Pourquoi l’Anses a-t-elle réévalué les AMM des produits à base du cuivre ?
L’Anses a examiné les demandes d’AMM déposées par les firmes suite à la réapprobation des composés du cuivre au niveau européen en 2018. En effet, la législation de l'Union européenne impose la réévaluation des produits après chaque réapprobation d’une substance active. Cette réévaluation doit intégrer les nouvelles exigences réglementaires et les évolutions méthodologiques intervenues depuis la précédente autorisation. En tant qu’autorité compétente pour la France, l’Anses a donc examiné chaque dossier de demande ou de renouvellement d’AMM au regard :
- des nouvelles données fournies par les firmes
- des nouvelles exigences imposées par la législation européenne concernant le cuivre.
Pourquoi les conditions d’emploi ont-elles autant évolué ?
Certaines AMM étaient anciennes, délivrées avant que la mission de délivrance des autorisations ne soit confiée à l’Anses en 2015. Les exigences scientifiques et réglementaires encadrant la délivrance initiale des AMM ont fortement évolué depuis plus de 10 ans. Par ailleurs, le règlement européen d’approbation de 2018 impose de nouvelles conditions en raison des risques des composés du cuivre pour l’Homme et l’environnement. Des mesures d'atténuation des risques ont été formulées pour certains travailleurs et les quantités maximales applicables ont été limitées. L’Agence a pris en compte l’ensemble de ces exigences dans ses décisions dans les AMM.
En outre, depuis plus de 10 ans les composés du cuivre sont classés comme « substance candidate à la substitution » au titre du règlement (CE) n°1107/2009, en raison de leur persistance dans les sols et de leur toxicité pour les organismes aquatiques. Ce statut implique l’examen des alternatives disponibles et renforce le niveau d’exigence applicable lors des évaluations.
Pourquoi constate-t-on un écart entre certaines conditions d’emploi des AMM et les usages réels sur le terrain ?
L’Anses a évalué les demandes d’AMM pour les usages, doses apportées et nombres d’application qui étaient demandés et documentés dans le dossier déposé par chaque entreprise. Ce n’est donc pas l’Anses qui a déterminé les doses et le nombre d’applications des produits.

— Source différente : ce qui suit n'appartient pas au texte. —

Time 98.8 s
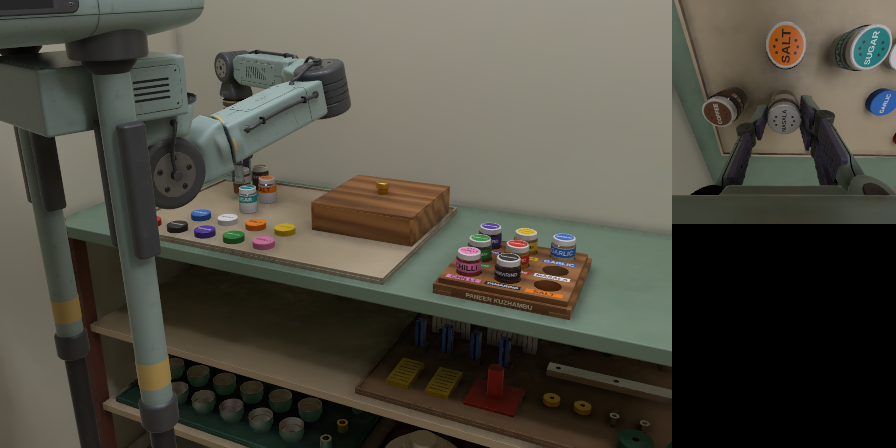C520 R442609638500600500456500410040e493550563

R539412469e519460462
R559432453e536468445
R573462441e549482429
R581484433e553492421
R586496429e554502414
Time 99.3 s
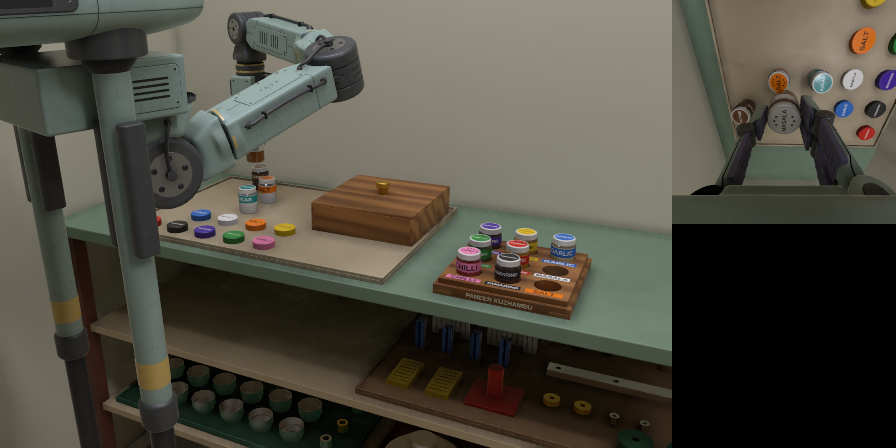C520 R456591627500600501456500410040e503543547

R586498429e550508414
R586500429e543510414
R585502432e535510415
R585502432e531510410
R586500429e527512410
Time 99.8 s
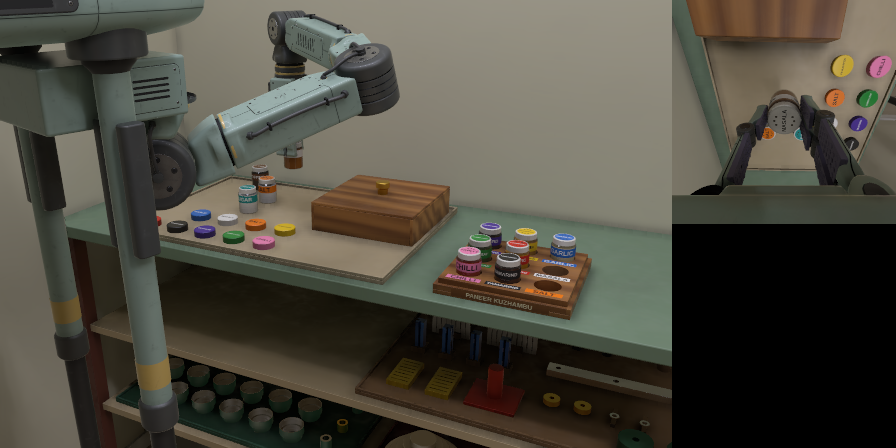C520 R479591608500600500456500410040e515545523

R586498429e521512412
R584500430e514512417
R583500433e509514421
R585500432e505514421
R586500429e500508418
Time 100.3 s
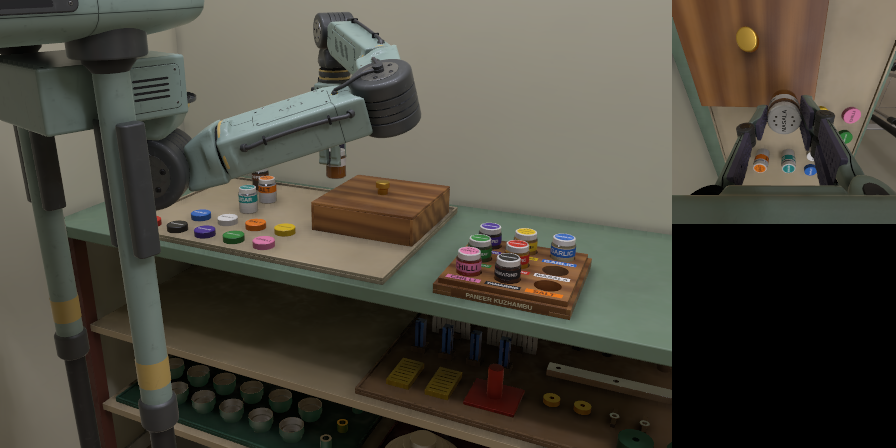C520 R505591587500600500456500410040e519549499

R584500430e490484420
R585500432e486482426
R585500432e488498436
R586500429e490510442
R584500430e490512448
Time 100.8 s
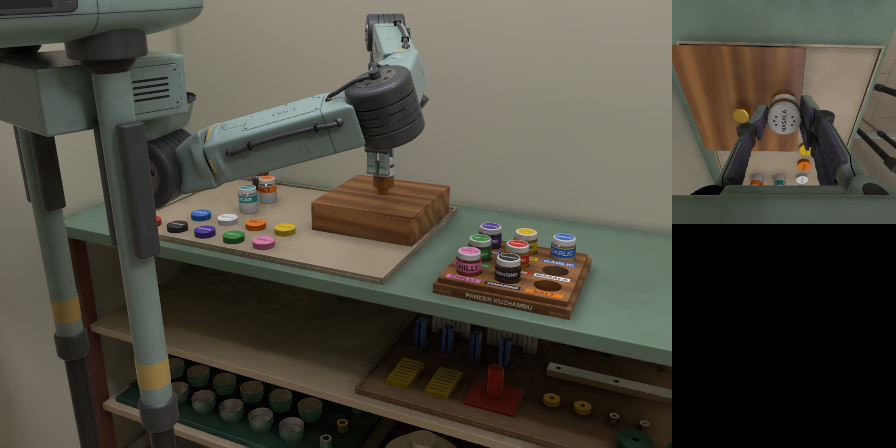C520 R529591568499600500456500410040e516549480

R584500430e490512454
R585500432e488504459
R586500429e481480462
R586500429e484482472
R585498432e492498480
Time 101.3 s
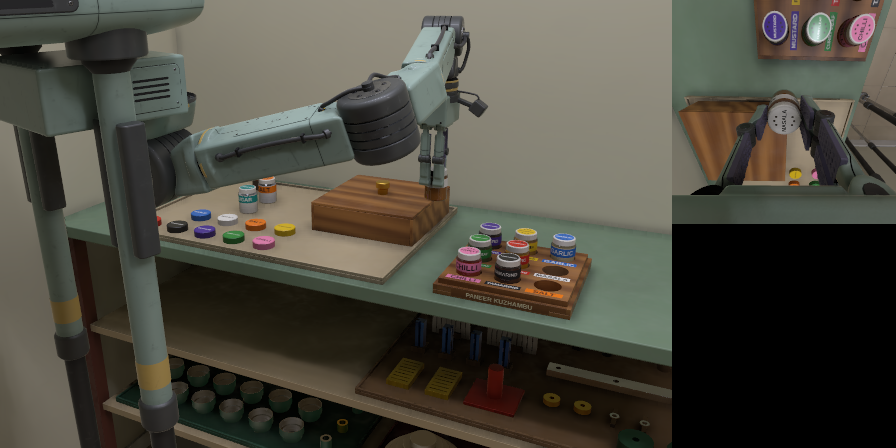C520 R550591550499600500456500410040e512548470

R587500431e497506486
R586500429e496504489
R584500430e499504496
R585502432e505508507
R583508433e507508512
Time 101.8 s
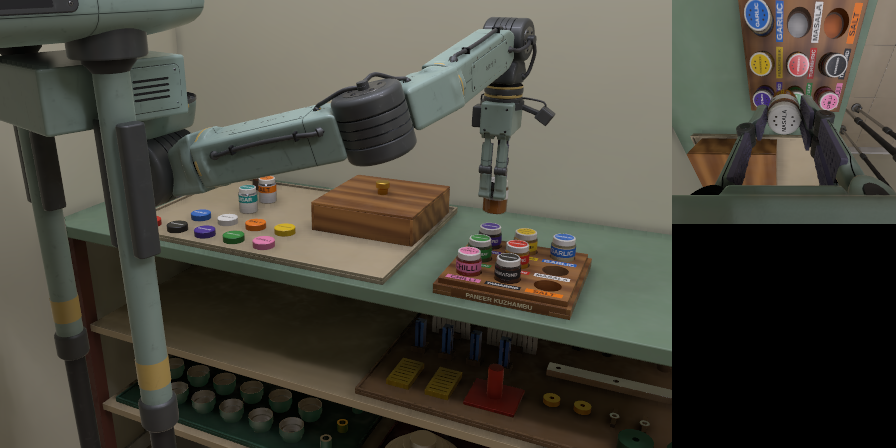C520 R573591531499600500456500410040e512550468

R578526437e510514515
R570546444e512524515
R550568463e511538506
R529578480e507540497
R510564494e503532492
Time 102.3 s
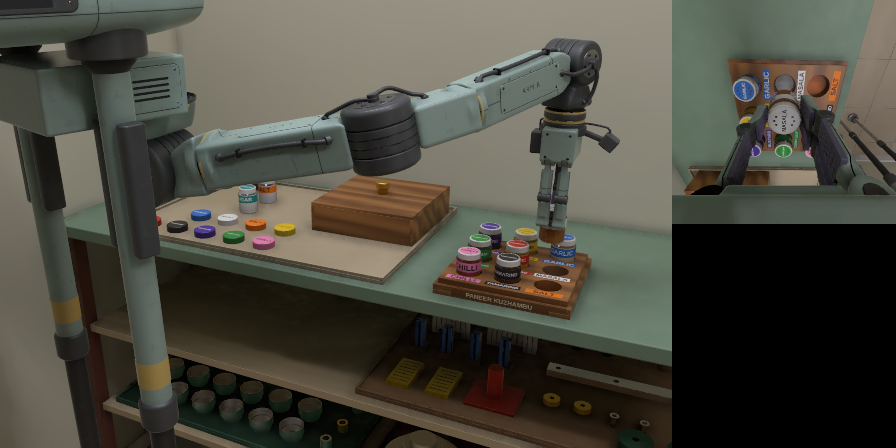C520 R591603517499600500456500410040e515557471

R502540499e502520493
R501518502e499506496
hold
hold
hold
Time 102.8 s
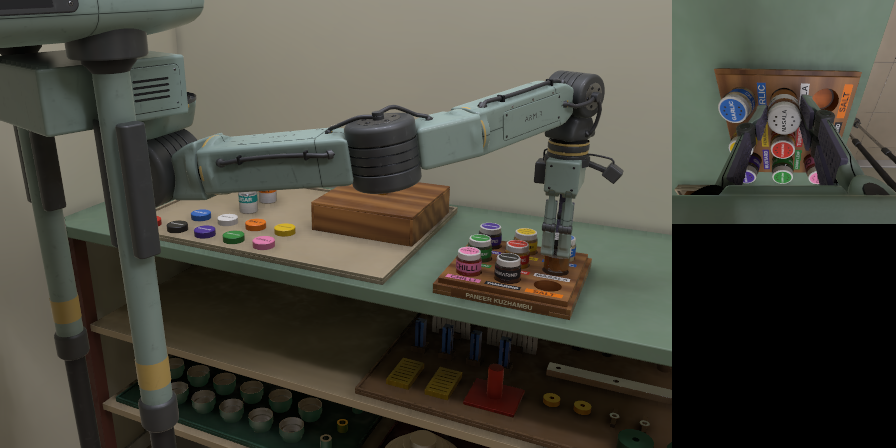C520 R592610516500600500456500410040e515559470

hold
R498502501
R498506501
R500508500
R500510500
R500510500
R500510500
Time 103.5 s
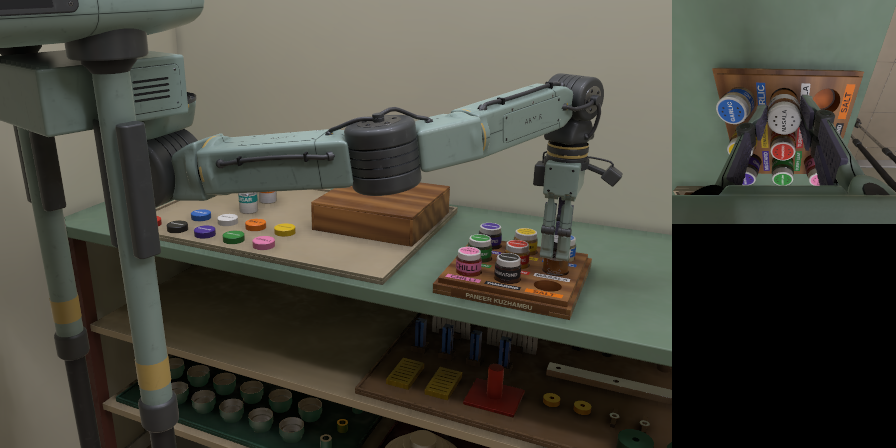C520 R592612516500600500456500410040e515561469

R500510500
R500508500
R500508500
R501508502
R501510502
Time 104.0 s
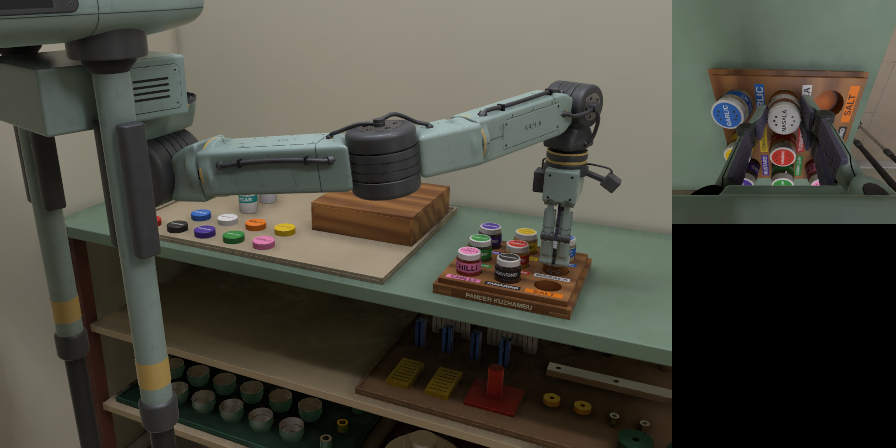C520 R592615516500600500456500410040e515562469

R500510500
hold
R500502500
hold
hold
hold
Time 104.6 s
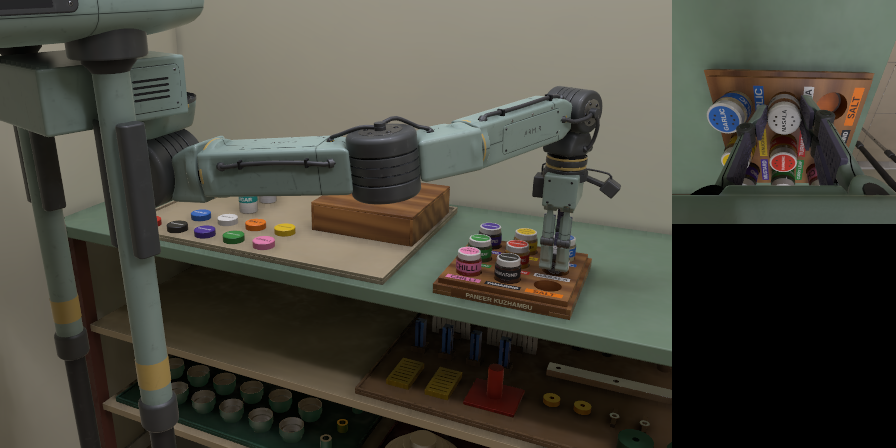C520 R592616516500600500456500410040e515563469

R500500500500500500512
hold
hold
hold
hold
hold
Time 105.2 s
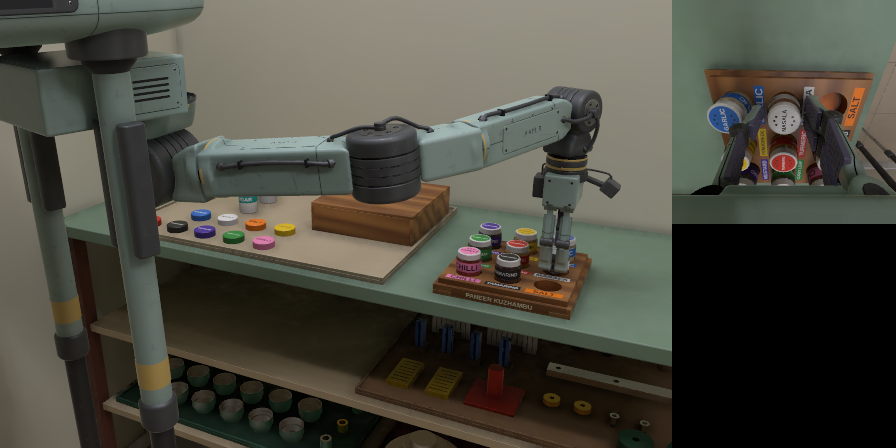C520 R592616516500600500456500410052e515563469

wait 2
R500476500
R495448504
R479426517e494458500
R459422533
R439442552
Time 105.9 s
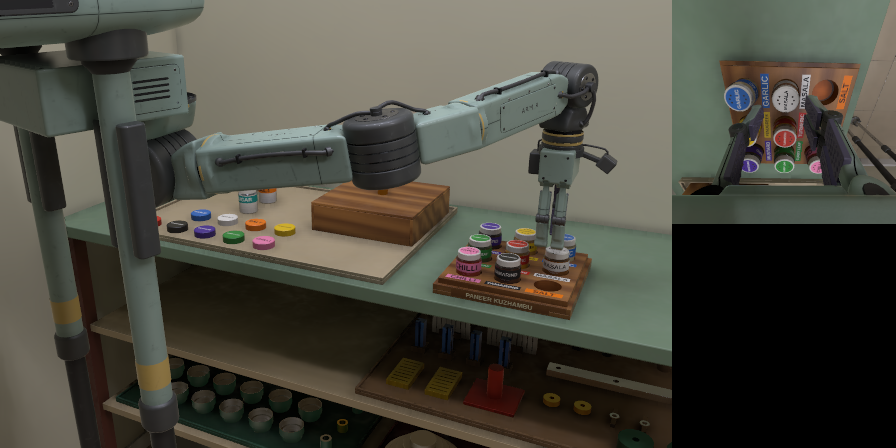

L’Anses a évalué chaque dossier au regard des critères réglementaires de sécurité et en vérifiant, outre les risques, l’efficacité contre chaque pathogène visé. A l’issue de ses évaluations, l’Anses a délivré des autorisations qui permettent, pour tous les usages sauf le houblon, de disposer sur le marché français d’au moins un produit autorisé. Certains produits formulés sous forme de poudre n'ont pas vu leur autorisation renouvelée en l'absence de démonstration d'innocuité dans les dossiers fournis. Ce type de formulation qui entraine une exposition plus importante de l’applicateur au regard des autres types de formulations, ne permettait pas de garantir un niveau de sécurité conforme aux exigences actuelles pour l’applicateur et le consommateur.
Comment l’Anses a-t-elle pris en compte l’importance du cuivre pour certaines filières, notamment biologiques ?
Consciente des difficultés à remplacer le cuivre dans le modèle agricole actuel, en particulier pour les productions biologiques, l’Agence a cherché des solutions pour pouvoir garantir des mesures de gestion efficaces pour réduire les risques, tout en garantissant des usages autorisés.
Elle a analysé les mesures de gestion des risques possibles en examinant les conditions d’emploi dans les autorisations fixées dans les AMM dans d’autres États membres. Elle a également sollicité l’avis de son Comité de suivi des autorisations de mise sur le marché (CS AMM) sur l’impact et sur la faisabilité des mesures de maîtrise des risques qu’elle envisageait pour ses décisions d’AMM, telles que le port de gants de protection pour certaines applications. Sans ces mesures de gestion, certaines autorisations n’auraient pu être accordées au regard des critères réglementaires.
Enfin, consciente des impacts importants sur les filières dépendantes du cuivre, l’Anses a échangé avec les différents acteurs, et présenté ses travaux sur le cuivre aux participants de sa plateforme de dialogue sur les produits phytos dont les fédérations, les syndicats agricoles ou encore les Instituts techniques.